Gabriela Villagrand

Personal information
- Full name: Gabriela Elizabeth Villagrand Leonards
- Date of birth: 1 December 1999 (age 26)
- Place of birth: Houston, Texas, U.S.
- Height: 1.75 m (5 ft 9 in)
- Position: Forward

Youth career
- Challenge Soccer Club
- HCYA Hurricanes

College career
- Years: Team / Apps / (Gls)
- 2018–2021: Angelo State Rams / 51 / (14)

Senior career*
- Years: Team / Apps / (Gls)
- 2019: Houston Aces / 2 / (0)
- 2022: Deportivo Saprissa

International career^{‡}
- 2020–: Panama / 5 / (2)

= Gabriela Villagrand =

Panamanian footballer (born 1999)

Gabriela Elizabeth Villagrand Leonards (born 1 December 1999) is a footballer who plays as a midfielder. Born and raised in the United States to a Panamanian father and an American mother, she caps for the Panama women's national team. She is nicknamed Gabby.

==Career==
Villagrand was homeschooled, and played for Challenge Soccer Club and HCYA Hurricanes in her youth, helping the latter to win the state championship in 2015 and 2016. In college, she joined the Angelo State Rams in 2018. She has also played for the Houston Aces of United Women's Soccer in 2019.

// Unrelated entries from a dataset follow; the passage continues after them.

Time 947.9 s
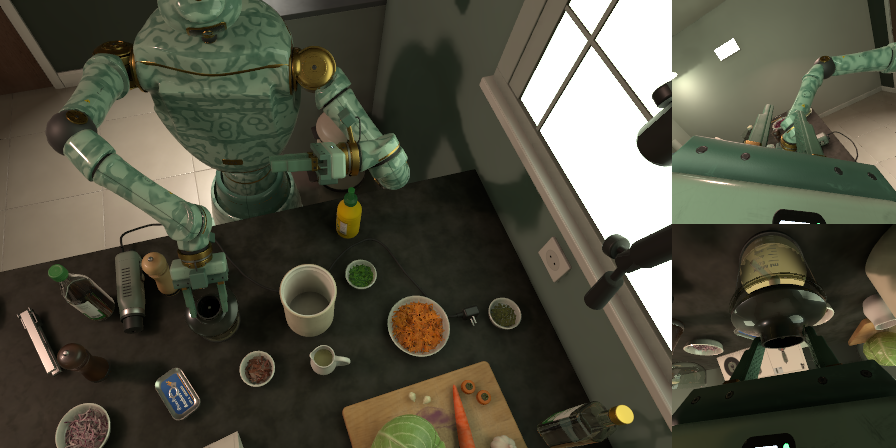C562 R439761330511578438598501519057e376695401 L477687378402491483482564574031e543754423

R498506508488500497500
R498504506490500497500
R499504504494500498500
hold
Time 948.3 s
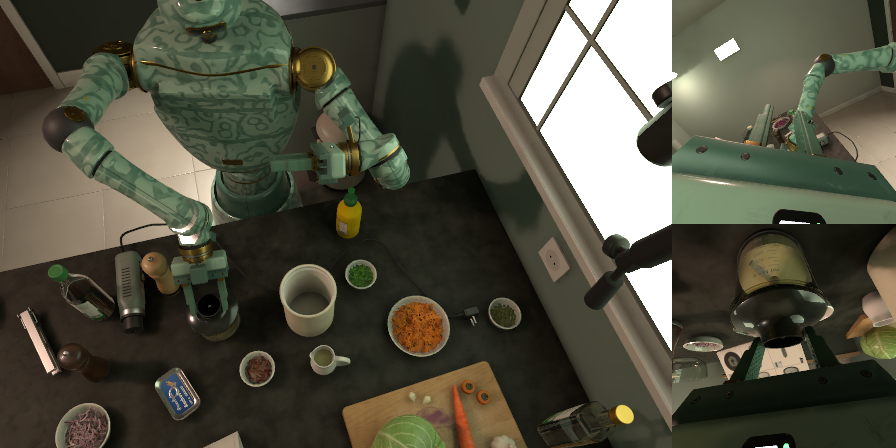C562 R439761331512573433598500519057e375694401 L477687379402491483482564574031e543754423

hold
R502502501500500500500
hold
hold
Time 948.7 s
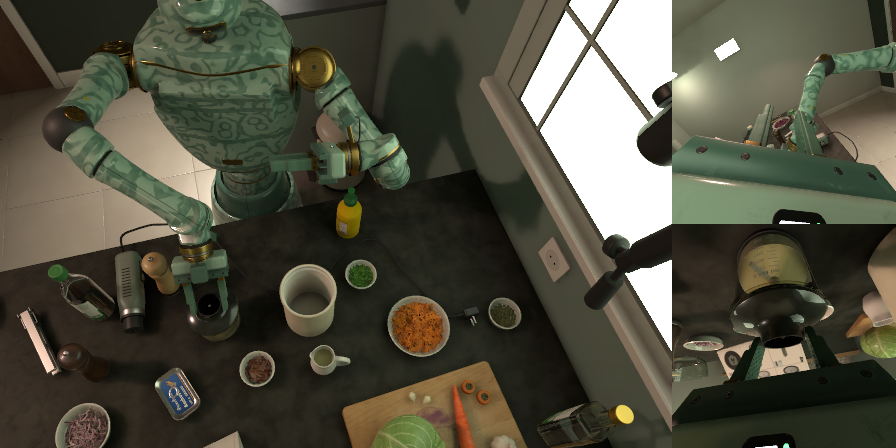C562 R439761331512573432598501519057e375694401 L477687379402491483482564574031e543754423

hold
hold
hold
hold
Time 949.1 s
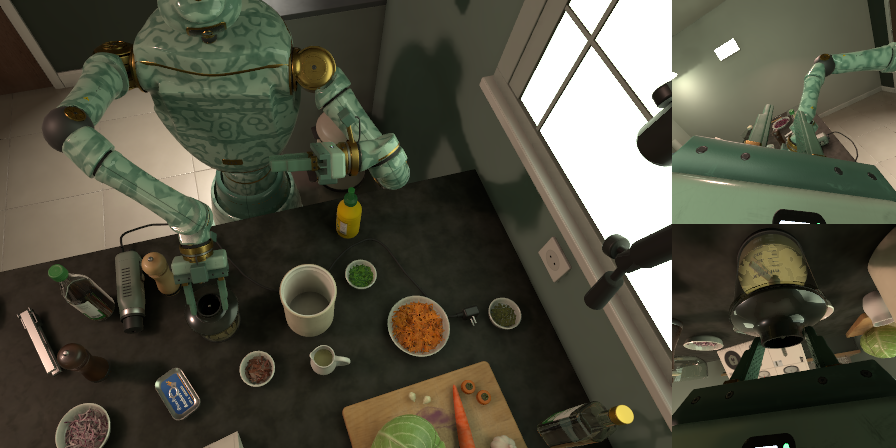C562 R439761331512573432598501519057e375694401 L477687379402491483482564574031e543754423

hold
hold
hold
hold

In 2020, she was called up to the Panama women's national team for the 2020 CONCACAF Women's Olympic Qualifying Championship. She made her international debut on 28 January 2020 against Costa Rica, coming on as a 55th minute substitute for Amarelis De Mera in the match, which finished as a 1–6 loss.

Villagrand signed with Costa Rican club Deportivo Saprissa in September 2022.

==Personal life==
Villagrand is from Spring, Texas, and is of Panamanian descent. She is majoring in kinesiology at Angelo State University.